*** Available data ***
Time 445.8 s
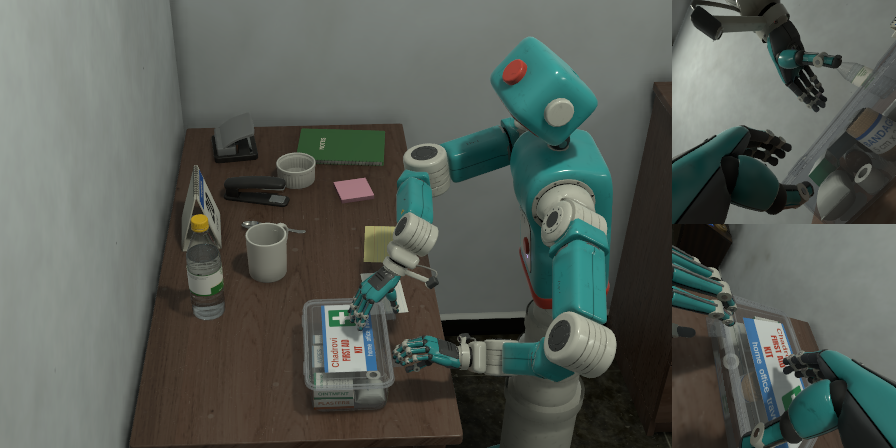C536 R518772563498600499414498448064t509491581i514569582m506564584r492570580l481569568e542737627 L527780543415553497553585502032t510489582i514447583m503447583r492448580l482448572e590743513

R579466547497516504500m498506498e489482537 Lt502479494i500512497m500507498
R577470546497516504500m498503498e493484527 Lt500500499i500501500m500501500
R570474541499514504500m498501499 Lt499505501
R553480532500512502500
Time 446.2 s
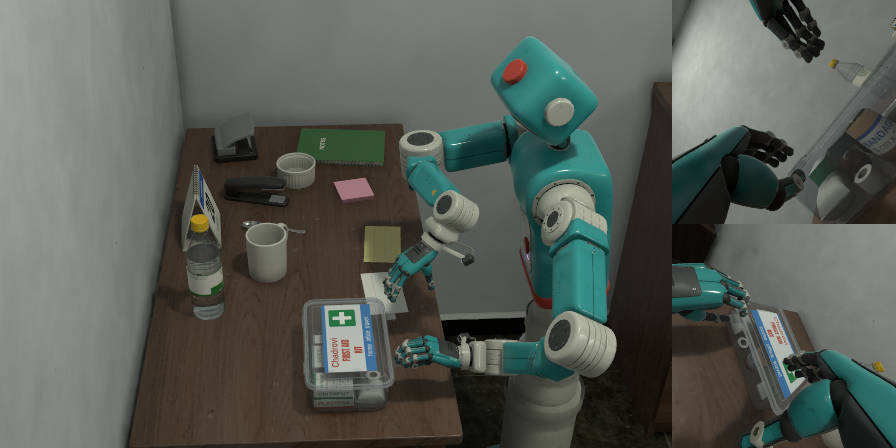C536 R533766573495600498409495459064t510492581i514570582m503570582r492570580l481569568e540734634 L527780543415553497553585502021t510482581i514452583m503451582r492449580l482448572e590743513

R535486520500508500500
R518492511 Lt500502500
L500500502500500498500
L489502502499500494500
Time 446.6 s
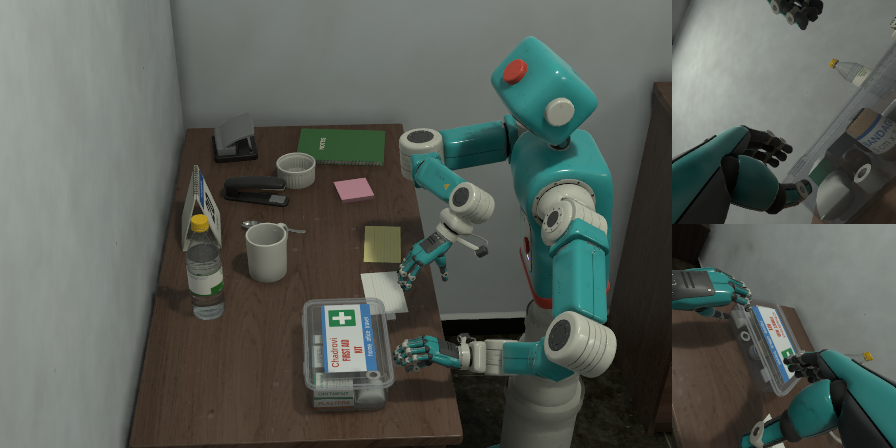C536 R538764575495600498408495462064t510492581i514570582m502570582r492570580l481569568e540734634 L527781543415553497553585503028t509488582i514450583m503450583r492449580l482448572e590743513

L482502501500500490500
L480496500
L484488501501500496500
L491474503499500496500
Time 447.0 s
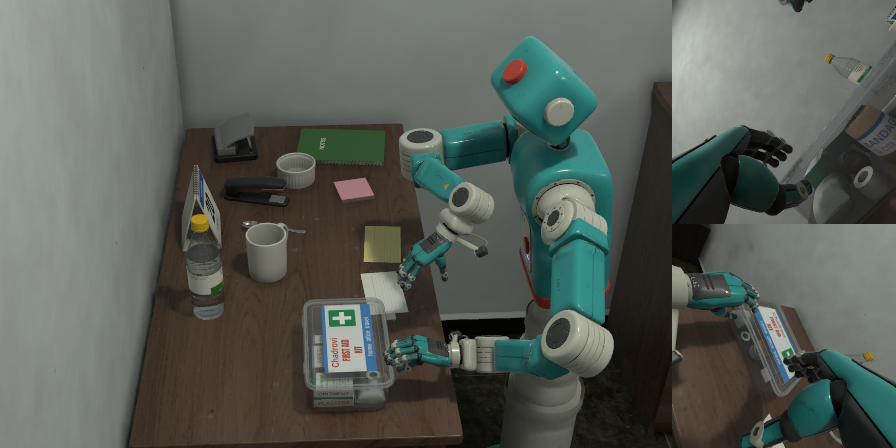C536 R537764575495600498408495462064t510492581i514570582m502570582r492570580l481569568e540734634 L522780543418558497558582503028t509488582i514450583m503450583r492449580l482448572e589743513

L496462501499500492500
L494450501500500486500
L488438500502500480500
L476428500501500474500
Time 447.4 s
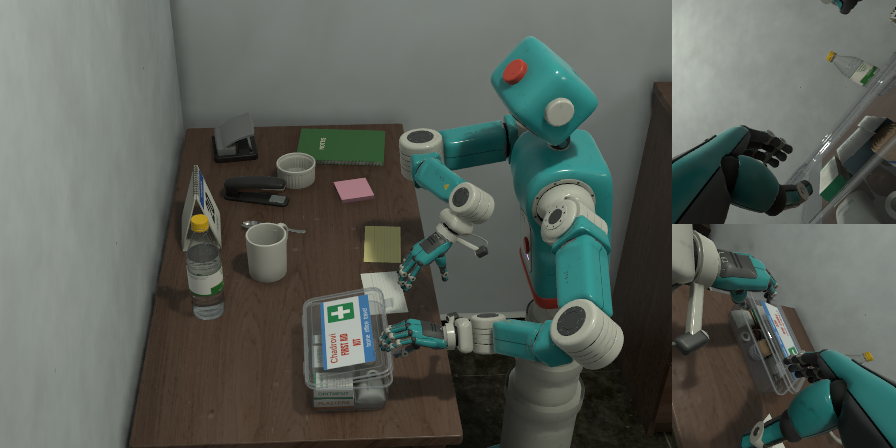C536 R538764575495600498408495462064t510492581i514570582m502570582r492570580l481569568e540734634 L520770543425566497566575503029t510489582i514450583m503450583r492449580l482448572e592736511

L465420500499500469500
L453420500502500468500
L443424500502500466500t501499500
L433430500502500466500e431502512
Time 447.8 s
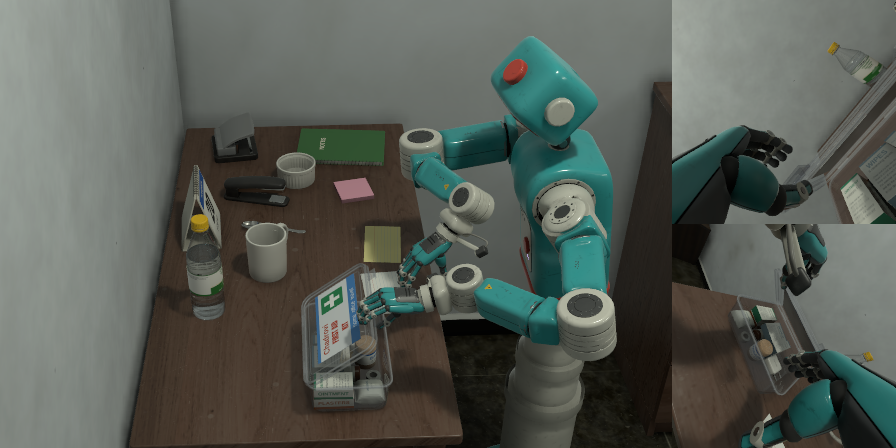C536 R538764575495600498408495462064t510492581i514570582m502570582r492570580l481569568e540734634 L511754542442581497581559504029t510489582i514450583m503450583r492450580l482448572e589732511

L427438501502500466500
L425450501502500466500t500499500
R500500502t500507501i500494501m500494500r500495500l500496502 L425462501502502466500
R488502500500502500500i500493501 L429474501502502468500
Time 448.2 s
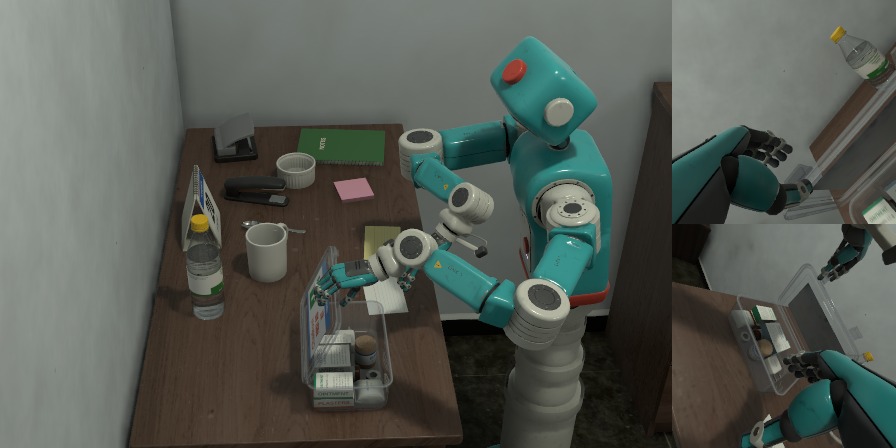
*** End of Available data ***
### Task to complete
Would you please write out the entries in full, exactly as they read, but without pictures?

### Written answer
Time 445.8 s
C536 R518772563498600499414498448064t509491581i514569582m506564584r492570580l481569568e542737627 L527780543415553497553585502032t510489582i514447583m503447583r492448580l482448572e590743513

R579466547497516504500m498506498e489482537 Lt502479494i500512497m500507498
R577470546497516504500m498503498e493484527 Lt500500499i500501500m500501500
R570474541499514504500m498501499 Lt499505501
R553480532500512502500
Time 446.2 s
C536 R533766573495600498409495459064t510492581i514570582m503570582r492570580l481569568e540734634 L527780543415553497553585502021t510482581i514452583m503451582r492449580l482448572e590743513

R535486520500508500500
R518492511 Lt500502500
L500500502500500498500
L489502502499500494500
Time 446.6 s
C536 R538764575495600498408495462064t510492581i514570582m502570582r492570580l481569568e540734634 L527781543415553497553585503028t509488582i514450583m503450583r492449580l482448572e590743513

L482502501500500490500
L480496500
L484488501501500496500
L491474503499500496500
Time 447.0 s
C536 R537764575495600498408495462064t510492581i514570582m502570582r492570580l481569568e540734634 L522780543418558497558582503028t509488582i514450583m503450583r492449580l482448572e589743513

L496462501499500492500
L494450501500500486500
L488438500502500480500
L476428500501500474500
Time 447.4 s
C536 R538764575495600498408495462064t510492581i514570582m502570582r492570580l481569568e540734634 L520770543425566497566575503029t510489582i514450583m503450583r492449580l482448572e592736511

L465420500499500469500
L453420500502500468500
L443424500502500466500t501499500
L433430500502500466500e431502512
Time 447.8 s
C536 R538764575495600498408495462064t510492581i514570582m502570582r492570580l481569568e540734634 L511754542442581497581559504029t510489582i514450583m503450583r492450580l482448572e589732511

L427438501502500466500
L425450501502500466500t500499500
R500500502t500507501i500494501m500494500r500495500l500496502 L425462501502502466500
R488502500500502500500i500493501 L429474501502502468500
Time 448.2 s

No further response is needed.